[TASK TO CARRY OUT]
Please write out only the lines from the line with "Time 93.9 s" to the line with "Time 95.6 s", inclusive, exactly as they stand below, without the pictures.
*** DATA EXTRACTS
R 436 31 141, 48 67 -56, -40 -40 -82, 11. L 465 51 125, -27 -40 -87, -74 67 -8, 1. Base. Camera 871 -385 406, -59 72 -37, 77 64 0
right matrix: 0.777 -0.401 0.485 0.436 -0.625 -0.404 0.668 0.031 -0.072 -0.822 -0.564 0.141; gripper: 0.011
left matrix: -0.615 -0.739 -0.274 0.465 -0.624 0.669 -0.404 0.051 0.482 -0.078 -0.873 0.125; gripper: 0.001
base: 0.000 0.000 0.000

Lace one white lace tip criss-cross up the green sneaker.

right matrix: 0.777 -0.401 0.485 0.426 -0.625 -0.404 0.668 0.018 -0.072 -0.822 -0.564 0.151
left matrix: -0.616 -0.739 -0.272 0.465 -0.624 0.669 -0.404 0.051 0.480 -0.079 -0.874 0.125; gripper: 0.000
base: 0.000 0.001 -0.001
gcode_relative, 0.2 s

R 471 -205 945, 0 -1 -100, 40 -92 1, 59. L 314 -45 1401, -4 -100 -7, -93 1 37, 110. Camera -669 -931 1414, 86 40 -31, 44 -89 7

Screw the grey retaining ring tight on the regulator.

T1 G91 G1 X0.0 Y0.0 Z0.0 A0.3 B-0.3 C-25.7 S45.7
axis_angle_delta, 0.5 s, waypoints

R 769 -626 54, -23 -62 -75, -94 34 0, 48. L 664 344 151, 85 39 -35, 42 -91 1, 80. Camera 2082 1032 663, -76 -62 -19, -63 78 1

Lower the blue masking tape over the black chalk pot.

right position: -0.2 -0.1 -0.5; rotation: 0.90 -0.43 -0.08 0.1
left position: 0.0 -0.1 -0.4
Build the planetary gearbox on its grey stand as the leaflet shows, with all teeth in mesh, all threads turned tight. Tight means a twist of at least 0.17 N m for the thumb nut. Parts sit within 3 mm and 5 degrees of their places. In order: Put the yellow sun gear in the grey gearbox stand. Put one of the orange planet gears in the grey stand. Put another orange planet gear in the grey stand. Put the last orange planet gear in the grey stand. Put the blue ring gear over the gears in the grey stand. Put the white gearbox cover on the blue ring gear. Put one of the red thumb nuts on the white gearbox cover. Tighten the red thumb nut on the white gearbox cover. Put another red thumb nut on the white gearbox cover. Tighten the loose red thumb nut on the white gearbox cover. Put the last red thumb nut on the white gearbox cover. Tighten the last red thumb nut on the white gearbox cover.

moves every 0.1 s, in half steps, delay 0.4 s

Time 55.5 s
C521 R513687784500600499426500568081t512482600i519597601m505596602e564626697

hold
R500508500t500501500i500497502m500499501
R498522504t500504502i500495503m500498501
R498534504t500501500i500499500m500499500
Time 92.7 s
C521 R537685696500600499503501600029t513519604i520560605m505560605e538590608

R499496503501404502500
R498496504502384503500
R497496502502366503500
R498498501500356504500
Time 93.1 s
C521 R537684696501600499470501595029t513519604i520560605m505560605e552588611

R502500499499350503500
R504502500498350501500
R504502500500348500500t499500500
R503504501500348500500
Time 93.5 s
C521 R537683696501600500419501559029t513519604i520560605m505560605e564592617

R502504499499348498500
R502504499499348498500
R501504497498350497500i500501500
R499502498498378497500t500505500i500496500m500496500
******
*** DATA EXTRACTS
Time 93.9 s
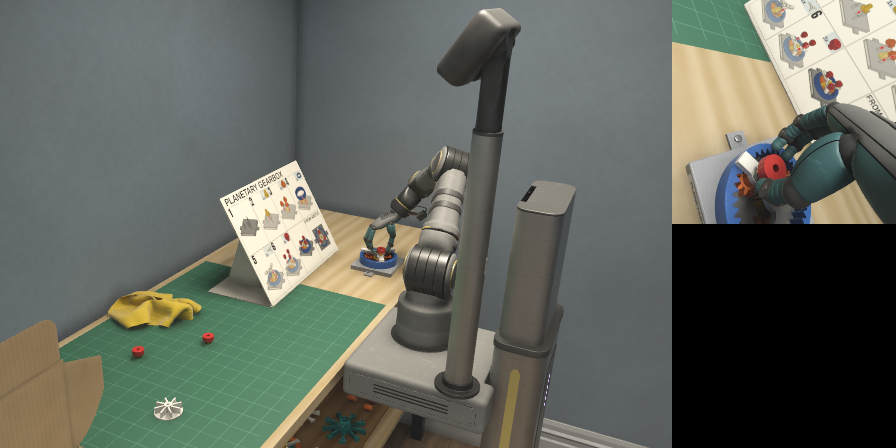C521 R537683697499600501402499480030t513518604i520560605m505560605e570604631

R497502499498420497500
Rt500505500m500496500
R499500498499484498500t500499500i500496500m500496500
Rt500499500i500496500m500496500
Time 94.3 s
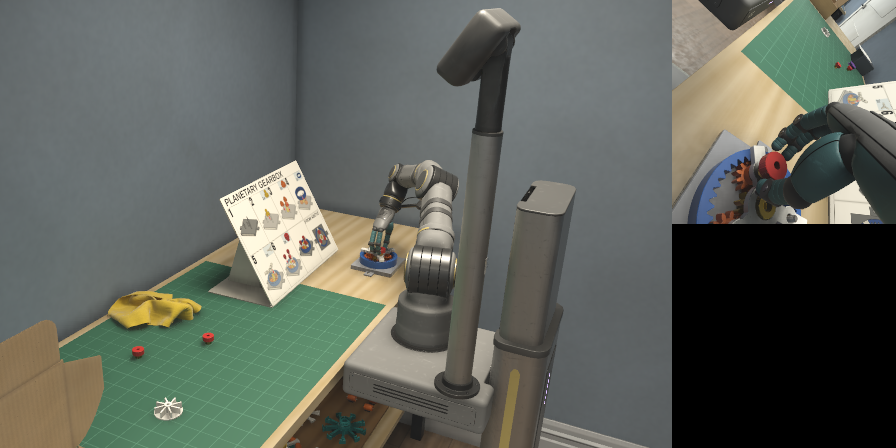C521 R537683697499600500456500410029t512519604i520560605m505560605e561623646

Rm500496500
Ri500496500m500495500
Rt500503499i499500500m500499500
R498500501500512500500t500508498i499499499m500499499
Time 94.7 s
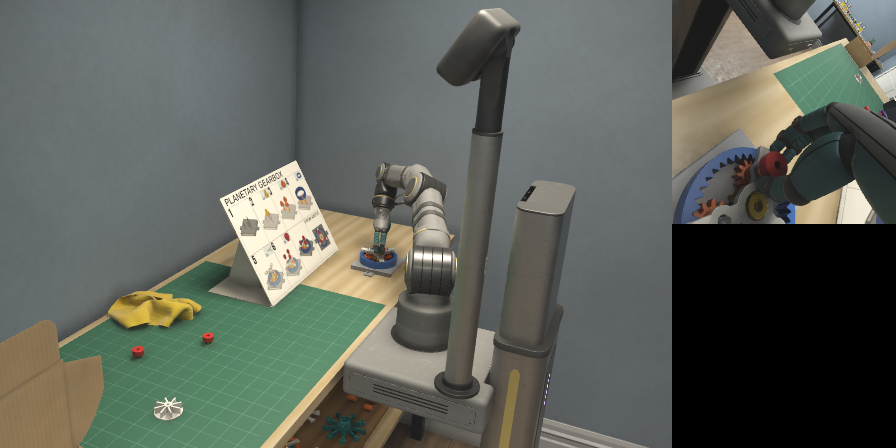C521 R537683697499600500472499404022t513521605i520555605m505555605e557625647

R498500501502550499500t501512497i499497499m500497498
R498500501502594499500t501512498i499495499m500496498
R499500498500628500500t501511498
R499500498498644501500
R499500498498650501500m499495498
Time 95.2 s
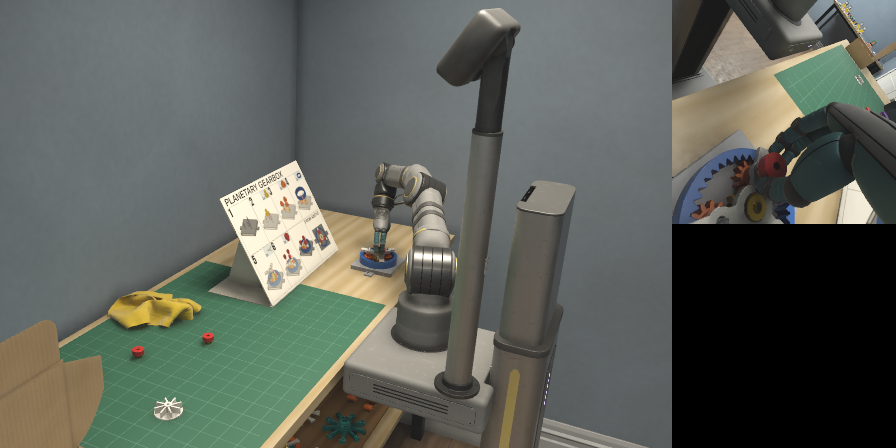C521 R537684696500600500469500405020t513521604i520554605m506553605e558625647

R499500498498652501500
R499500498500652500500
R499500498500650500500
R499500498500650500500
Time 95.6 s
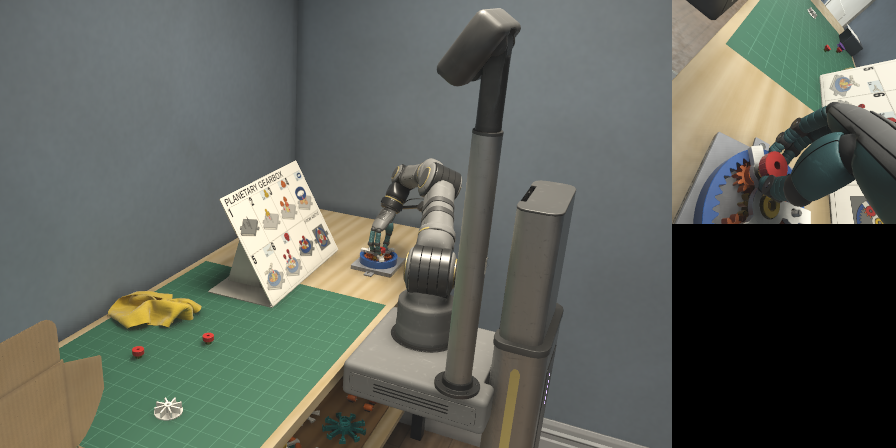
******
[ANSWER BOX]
Time 93.9 s
C521 R537683697499600501402499480030t513518604i520560605m505560605e570604631

R497502499498420497500
Rt500505500m500496500
R499500498499484498500t500499500i500496500m500496500
Rt500499500i500496500m500496500
Time 94.3 s
C521 R537683697499600500456500410029t512519604i520560605m505560605e561623646

Rm500496500
Ri500496500m500495500
Rt500503499i499500500m500499500
R498500501500512500500t500508498i499499499m500499499
Time 94.7 s
C521 R537683697499600500472499404022t513521605i520555605m505555605e557625647

R498500501502550499500t501512497i499497499m500497498
R498500501502594499500t501512498i499495499m500496498
R499500498500628500500t501511498
R499500498498644501500
R499500498498650501500m499495498
Time 95.2 s
C521 R537684696500600500469500405020t513521604i520554605m506553605e558625647

R499500498498652501500
R499500498500652500500
R499500498500650500500
R499500498500650500500
Time 95.6 s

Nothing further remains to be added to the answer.